Canon Emeritus Dr Paul Oestreicher and his wife, Prof
Barbara Einhorn, visit one of his childhood haunts, St
Kilda beach. Photo by Gerard O'Brien.
After living abroad for almost 55 years, retired
Anglican priest Dr Paul Oestreicher has returned to his home
town of Dunedin for the best of reasons - to receive an
honorary doctor of divinity degree today from his alma mater,
the University of Otago.
Reporter Allison Rudd
talks to a man who overcame the persecution of his childhood
and rejected a lifetime of resentment in favour of the Biblical
principle of loving his neighbours - and his enemies.
Some might say Paul Oestreicher is a dreamer.
In a world torn apart by military aggression, nuclear
threats, poverty and religious intolerance, his philosophy
might seem an overly simple one: treat others as you would
like to be treated yourself.
But the man who has devoted his life to peace and social
justice is quite sincere about his belief that love will
conquer all.
"I have a deep feeling there is something, for want of a
better word, called love, that sustains us and can make a
real difference. So however terrible the world is, every act
of love can make it better. Even in the darkest situations
there is hope."
Dr Oestreicher's view is all the more surprising because of
his background.
Born in Germany to a non-Jewish mother and a Christian father
with Jewish parents, he experienced the persecution of the
Jewish race under Hitler's anti-Semitic regime.
As a 6-year-old out walking with his mother, Emma, he watched
the start of the orgy of destruction against synagogues and
Jewish-owned shops which become immortalised as
Kristallnacht.
His father, also called Paul, a paediatric specialist, was a
patriotic German who had served as an officer in the German
army in World War 1.
By the time Kristallnacht occurred in November 1938, he and
other doctors deemed to be Jewish had been barred from
practising and became unemployable.
Jews' bank accounts had been confiscated and life was
becoming more and more restrictive for them.

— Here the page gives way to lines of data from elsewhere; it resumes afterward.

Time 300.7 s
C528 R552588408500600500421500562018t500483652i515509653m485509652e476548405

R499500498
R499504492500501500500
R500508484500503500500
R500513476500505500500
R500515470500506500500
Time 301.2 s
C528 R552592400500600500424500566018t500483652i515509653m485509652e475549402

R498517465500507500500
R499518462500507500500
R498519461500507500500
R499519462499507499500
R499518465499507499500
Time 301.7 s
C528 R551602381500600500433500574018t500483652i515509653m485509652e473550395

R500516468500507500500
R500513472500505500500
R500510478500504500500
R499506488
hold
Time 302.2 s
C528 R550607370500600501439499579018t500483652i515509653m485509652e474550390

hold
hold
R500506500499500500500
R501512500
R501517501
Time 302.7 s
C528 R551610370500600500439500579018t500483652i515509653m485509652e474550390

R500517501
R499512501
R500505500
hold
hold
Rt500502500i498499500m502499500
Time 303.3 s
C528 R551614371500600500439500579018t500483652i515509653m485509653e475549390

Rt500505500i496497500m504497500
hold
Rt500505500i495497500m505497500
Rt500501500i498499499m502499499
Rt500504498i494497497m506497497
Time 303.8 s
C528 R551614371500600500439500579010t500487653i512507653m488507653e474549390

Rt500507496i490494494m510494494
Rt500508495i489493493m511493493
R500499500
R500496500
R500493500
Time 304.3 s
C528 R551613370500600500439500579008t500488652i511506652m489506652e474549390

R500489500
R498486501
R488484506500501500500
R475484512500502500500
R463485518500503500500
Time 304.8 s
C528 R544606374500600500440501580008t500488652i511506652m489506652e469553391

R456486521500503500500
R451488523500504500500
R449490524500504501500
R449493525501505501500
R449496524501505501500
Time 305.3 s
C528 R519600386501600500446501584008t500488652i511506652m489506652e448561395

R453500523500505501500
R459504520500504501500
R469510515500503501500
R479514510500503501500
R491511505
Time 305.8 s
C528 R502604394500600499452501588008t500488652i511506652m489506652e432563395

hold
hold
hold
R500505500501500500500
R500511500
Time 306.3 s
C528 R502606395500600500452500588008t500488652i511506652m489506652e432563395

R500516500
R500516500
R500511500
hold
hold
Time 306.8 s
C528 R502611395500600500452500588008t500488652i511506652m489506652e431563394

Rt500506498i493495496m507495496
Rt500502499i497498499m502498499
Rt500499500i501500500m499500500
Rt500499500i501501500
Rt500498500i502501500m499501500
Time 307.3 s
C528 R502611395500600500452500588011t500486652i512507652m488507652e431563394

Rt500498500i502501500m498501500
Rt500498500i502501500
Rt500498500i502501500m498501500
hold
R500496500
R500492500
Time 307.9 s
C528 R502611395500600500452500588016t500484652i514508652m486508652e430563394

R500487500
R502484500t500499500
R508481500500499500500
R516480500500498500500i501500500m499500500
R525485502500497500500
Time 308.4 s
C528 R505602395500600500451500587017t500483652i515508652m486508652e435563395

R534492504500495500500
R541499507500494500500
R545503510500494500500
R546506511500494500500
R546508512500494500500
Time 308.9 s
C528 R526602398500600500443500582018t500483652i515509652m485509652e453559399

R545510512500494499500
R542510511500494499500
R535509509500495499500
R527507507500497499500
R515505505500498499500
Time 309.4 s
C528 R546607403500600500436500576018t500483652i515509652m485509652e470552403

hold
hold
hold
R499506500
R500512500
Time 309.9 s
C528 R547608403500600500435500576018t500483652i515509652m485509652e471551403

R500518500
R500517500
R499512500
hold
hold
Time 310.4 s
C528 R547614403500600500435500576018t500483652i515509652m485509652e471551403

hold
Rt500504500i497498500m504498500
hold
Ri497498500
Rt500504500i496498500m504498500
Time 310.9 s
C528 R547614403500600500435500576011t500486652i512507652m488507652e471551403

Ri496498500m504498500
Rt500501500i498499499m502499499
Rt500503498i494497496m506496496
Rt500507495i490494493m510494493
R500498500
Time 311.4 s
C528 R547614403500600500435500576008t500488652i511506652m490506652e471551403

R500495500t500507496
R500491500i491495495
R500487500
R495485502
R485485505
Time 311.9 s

The Oestreicher family had fled from a provincial town to
Berlin where young Paul was hidden by sympathetic non-Jewish
friends while his parents laid low and tried to stay one step
ahead of the authorities.
After Kristallnacht, the Oestreichers knew they had to leave.
However, with most countries closing their doors, the choice
of new home country narrowed down to New Zealand or
Venezuela.
The Oestreichers were accepted into New Zealand in 1939,
borrowing the required 2000 bond from a French friend of a
distant relative, and obtaining a guarantee of support from
the Anglican Church.
While they were now free to live and work, life was far from
easy.
The medical qualifications Dr Oestreicher had held for more
than 20 years were not recognised here and the family came to
Dunedin so he could undertake another three years of clinical
studies at the University of Otago medical school.
Dr Oestreicher jun remembers being the object of attention
and ridicule at Musselburgh School where children would chase
him around the playground calling him a Hun and a Jew.
His escape when sad or reflective was to escape to St Kilda
beach.
"To sit on the rocks at Lawyers Head and listen to the waves
crash and the seagulls cry was emotionally tremendously
important to me."
He says while he was a happy child, he always felt an
outsider.
"Dunedin was a very monocultural society. The only
non-indigenous children I was aware of were Chinese children
. . . some of whom were my friends. They were outsiders too,
but in my family's case it was even more extreme.
"We were were a family hunted out of Germany - expelled. But
we arrived with German passports and within two months we
were legally termed enemy aliens."
New Zealand was "relatively kind" to its aliens, he says.